Starting this fall, partly in response to extreme temperature fluctuations like those in Colorado and elsewhere, they will also begin incorporating technology that allows them to test the cold hardiness of grapes, in real time, at different stages of the growing process. The technique is already in use in some other laboratories around the country, and is known as differential thermal analysis, and it allows scientists to measure the tiny burst of heat that the grape buds emit when they finally freeze. This gives researchers a window into the inner workings of the variety, including the temperature at which it freezes at different times throughout the year, a reaction they believe is controlled by genes. In the long term, it should help them make strategic breeding decisions to produce plants that can better tolerate cold conditions.

And while climate change has always been a factor in decision-making, scientists and farmers say it looms larger with each passing year. Researchers are not choosing to adapt to the climate per se, but rather breeding grapes that can survive the effects of climate change. “Wine, when we stop and think about it, is really a luxury, but it has been such a big part of human life for thousands of years that it is inconceivable to think how we would proceed in a world without grapes,” Clark says.

However, hybrid grapes are not a panacea for everyone. For starters, they have a bad reputation among some old-time winemakers, who are convinced that hybrids will not produce the same high-quality wines as traditional European grapes. Many wine producers also believe that consumers simply will not buy wine made with unfamiliar grapes, especially older generations of grape drinkers. In addition, hybrids that grow well in experimental vineyards in one part of the country may completely flop in other areas.
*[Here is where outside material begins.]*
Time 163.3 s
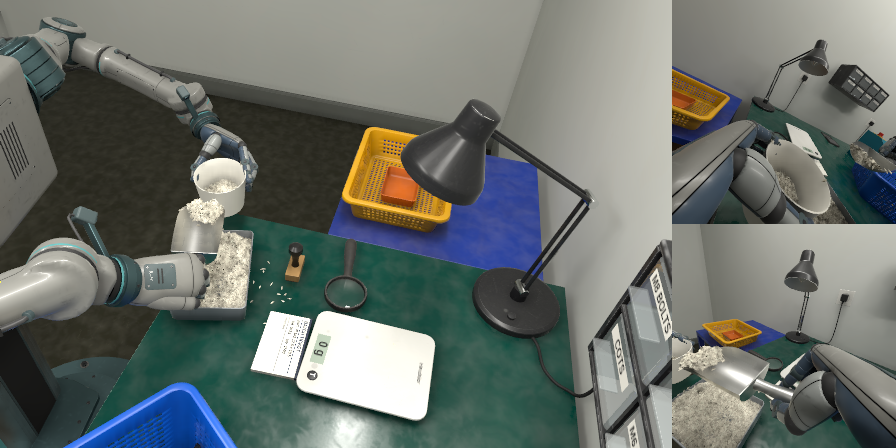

Plants may excel in one trait and fail in others. Researchers also spend painstakingly decades developing hybrids and, more or less, give their best guesses about what the future holds. The climate is now changing so rapidly that researchers and breeders have even more difficulty predicting which plant characteristics will prove most beneficial in the years to come. “This is the real problem with climate change, it’s not like the ball has stopped rolling – it’s rolling faster and faster,” says Jason Londo, a plant biologist at Cornell University. “When breeding for a very changing climate, something that takes many years to develop, we always play catch-up.”

Fortunately, the once-bad reputation of hybrid cars is starting to change, especially as enterprising millennials and General Zers start buying and drinking more wine. These consumers are less loyal to a particular traditional European grape than their parents; Younger buyers are also interested in the value hybrid cars can provide. This is good news for the wine industry because hybrids may be the only sustainable path forward in some wine-growing regions. If climate change continues, erratic weather patterns will continue to disrupt the wine industry, making it more difficult for farmers to grow the consistent, reliable crop they need to stay in business. And with more hybrids on the vineyards, winemakers who have been reluctant to use hybrids will need to feel more comfortable with the fruit if they also hope to stay relevant. “The only way we can survive in this industry is to adapt,” says Joe Flynn, a winemaker at Bloom Creek Winery in Palisade, Colorado. “Being in agriculture, we deal with what Mother Nature gives us, and if we try to fight and manipulate that, we will lose every time. We just have to take what we gave and make the best product we can use.”